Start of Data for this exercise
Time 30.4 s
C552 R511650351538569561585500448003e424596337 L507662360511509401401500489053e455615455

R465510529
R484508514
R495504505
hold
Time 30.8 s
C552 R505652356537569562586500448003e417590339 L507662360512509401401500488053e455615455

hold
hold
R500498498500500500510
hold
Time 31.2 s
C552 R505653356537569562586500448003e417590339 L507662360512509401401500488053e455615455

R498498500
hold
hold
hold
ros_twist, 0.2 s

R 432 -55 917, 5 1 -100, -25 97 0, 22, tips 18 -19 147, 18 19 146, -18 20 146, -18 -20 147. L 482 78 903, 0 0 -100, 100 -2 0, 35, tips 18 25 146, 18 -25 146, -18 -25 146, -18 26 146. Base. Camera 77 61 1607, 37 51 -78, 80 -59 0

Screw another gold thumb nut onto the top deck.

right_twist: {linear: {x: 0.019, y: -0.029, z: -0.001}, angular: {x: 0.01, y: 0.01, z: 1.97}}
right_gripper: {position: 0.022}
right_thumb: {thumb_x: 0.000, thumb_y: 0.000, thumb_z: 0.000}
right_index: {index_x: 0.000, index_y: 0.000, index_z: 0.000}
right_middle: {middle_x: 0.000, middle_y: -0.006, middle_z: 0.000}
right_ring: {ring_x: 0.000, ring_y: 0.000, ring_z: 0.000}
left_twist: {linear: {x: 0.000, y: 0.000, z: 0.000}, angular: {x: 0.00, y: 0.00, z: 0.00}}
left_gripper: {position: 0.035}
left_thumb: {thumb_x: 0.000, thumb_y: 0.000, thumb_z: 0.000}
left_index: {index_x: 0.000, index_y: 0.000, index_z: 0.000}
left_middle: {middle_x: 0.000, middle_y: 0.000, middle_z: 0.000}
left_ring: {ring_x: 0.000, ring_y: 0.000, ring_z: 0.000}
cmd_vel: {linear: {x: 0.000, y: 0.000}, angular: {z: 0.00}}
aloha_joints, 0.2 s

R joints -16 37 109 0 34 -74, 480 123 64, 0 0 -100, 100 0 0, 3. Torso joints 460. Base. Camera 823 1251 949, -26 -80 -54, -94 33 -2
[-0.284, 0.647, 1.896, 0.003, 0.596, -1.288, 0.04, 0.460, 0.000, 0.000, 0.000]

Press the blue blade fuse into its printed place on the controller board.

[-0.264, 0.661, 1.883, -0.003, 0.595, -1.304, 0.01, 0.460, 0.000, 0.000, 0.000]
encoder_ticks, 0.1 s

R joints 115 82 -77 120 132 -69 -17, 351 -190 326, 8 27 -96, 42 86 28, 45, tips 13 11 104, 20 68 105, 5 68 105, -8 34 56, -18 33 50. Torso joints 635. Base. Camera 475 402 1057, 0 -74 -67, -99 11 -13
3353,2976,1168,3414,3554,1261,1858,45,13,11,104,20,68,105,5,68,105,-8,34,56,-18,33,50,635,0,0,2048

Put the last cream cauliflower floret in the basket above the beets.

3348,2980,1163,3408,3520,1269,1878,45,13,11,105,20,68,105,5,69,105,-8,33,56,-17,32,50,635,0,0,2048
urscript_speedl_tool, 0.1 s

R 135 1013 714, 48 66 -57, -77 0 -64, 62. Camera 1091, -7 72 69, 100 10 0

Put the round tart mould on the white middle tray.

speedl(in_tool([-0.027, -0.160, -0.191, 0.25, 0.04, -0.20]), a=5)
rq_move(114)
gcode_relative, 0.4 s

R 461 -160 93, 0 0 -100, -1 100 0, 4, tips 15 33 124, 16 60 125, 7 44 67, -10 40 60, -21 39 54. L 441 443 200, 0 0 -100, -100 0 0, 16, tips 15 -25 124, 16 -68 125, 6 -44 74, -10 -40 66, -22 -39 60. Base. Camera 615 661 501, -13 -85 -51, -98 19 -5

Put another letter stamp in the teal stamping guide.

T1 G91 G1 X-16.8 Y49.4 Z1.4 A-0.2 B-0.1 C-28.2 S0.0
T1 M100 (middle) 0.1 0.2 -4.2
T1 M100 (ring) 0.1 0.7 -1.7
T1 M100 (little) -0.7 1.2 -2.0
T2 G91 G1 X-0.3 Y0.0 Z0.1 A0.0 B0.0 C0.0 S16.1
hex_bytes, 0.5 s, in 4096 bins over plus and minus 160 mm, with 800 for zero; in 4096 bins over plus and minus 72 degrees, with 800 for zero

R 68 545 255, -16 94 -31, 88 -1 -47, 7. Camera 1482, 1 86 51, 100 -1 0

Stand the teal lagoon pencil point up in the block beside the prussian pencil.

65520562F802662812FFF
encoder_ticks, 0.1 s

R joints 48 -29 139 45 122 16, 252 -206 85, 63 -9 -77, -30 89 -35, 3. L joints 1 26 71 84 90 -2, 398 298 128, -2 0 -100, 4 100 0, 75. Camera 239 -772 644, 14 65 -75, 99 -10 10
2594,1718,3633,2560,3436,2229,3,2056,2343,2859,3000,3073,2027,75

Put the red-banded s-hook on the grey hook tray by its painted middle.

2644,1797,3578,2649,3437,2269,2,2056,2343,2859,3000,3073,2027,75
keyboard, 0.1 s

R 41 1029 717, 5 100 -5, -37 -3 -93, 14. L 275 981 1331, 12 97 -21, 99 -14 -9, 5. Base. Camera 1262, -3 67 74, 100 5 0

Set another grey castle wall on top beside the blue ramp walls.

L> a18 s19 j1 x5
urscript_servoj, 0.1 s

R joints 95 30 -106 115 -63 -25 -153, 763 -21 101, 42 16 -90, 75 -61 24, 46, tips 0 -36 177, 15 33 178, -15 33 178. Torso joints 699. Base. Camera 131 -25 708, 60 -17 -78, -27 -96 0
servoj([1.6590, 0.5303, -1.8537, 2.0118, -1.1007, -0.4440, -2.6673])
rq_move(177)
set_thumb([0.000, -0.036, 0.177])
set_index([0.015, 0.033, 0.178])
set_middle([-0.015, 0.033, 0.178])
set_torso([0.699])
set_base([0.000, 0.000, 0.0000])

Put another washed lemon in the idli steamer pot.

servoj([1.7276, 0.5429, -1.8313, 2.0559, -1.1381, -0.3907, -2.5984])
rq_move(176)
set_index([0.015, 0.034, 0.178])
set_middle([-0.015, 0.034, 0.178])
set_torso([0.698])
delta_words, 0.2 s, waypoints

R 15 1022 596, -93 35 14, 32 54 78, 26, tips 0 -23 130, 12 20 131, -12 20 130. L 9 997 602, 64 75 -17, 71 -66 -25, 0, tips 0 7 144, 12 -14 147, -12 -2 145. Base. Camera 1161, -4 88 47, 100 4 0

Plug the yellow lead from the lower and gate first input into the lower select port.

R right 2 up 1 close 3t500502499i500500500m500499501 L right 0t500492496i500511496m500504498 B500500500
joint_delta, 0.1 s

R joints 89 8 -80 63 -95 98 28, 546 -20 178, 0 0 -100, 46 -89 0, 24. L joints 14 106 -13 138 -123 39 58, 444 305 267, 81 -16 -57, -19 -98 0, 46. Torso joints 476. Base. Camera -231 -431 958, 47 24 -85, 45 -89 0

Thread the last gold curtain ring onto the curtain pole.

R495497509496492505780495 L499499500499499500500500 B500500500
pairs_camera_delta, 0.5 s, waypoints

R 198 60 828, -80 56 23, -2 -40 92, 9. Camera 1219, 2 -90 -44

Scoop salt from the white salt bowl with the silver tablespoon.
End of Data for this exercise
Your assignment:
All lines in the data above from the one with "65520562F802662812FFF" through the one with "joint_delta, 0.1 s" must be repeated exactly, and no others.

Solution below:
65520562F802662812FFF
encoder_ticks, 0.1 s

R joints 48 -29 139 45 122 16, 252 -206 85, 63 -9 -77, -30 89 -35, 3. L joints 1 26 71 84 90 -2, 398 298 128, -2 0 -100, 4 100 0, 75. Camera 239 -772 644, 14 65 -75, 99 -10 10
2594,1718,3633,2560,3436,2229,3,2056,2343,2859,3000,3073,2027,75

Put the red-banded s-hook on the grey hook tray by its painted middle.

2644,1797,3578,2649,3437,2269,2,2056,2343,2859,3000,3073,2027,75
keyboard, 0.1 s

R 41 1029 717, 5 100 -5, -37 -3 -93, 14. L 275 981 1331, 12 97 -21, 99 -14 -9, 5. Base. Camera 1262, -3 67 74, 100 5 0

Set another grey castle wall on top beside the blue ramp walls.

L> a18 s19 j1 x5
urscript_servoj, 0.1 s

R joints 95 30 -106 115 -63 -25 -153, 763 -21 101, 42 16 -90, 75 -61 24, 46, tips 0 -36 177, 15 33 178, -15 33 178. Torso joints 699. Base. Camera 131 -25 708, 60 -17 -78, -27 -96 0
servoj([1.6590, 0.5303, -1.8537, 2.0118, -1.1007, -0.4440, -2.6673])
rq_move(177)
set_thumb([0.000, -0.036, 0.177])
set_index([0.015, 0.033, 0.178])
set_middle([-0.015, 0.033, 0.178])
set_torso([0.699])
set_base([0.000, 0.000, 0.0000])

Put another washed lemon in the idli steamer pot.

servoj([1.7276, 0.5429, -1.8313, 2.0559, -1.1381, -0.3907, -2.5984])
rq_move(176)
set_index([0.015, 0.034, 0.178])
set_middle([-0.015, 0.034, 0.178])
set_torso([0.698])
delta_words, 0.2 s, waypoints

R 15 1022 596, -93 35 14, 32 54 78, 26, tips 0 -23 130, 12 20 131, -12 20 130. L 9 997 602, 64 75 -17, 71 -66 -25, 0, tips 0 7 144, 12 -14 147, -12 -2 145. Base. Camera 1161, -4 88 47, 100 4 0

Plug the yellow lead from the lower and gate first input into the lower select port.

R right 2 up 1 close 3t500502499i500500500m500499501 L right 0t500492496i500511496m500504498 B500500500
joint_delta, 0.1 s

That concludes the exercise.